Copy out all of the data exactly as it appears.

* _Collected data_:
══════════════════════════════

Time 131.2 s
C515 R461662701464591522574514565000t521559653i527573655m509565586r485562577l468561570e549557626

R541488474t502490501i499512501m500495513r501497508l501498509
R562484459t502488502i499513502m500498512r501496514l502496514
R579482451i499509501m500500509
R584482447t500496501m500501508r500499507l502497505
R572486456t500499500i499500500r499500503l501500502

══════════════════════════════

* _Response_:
Time 131.2 s
C515 R461662701464591522574514565000t521559653i527573655m509565586r485562577l468561570e549557626

R541488474t502490501i499512501m500495513r501497508l501498509
R562484459t502488502i499513502m500498512r501496514l502496514
R579482451i499509501m500500509
R584482447t500496501m500501508r500499507l502497505
R572486456t500499500i499500500r499500503l501500502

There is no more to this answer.